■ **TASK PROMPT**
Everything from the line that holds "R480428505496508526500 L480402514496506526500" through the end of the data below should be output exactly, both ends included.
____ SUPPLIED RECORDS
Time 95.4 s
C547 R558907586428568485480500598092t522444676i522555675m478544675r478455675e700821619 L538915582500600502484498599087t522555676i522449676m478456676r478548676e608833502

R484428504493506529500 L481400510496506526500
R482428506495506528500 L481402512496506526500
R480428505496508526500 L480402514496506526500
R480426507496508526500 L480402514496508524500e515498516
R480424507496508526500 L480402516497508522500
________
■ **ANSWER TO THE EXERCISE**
R480428505496508526500 L480402514496506526500
R480426507496508526500 L480402514496508524500e515498516
R480424507496508526500 L480402516497508522500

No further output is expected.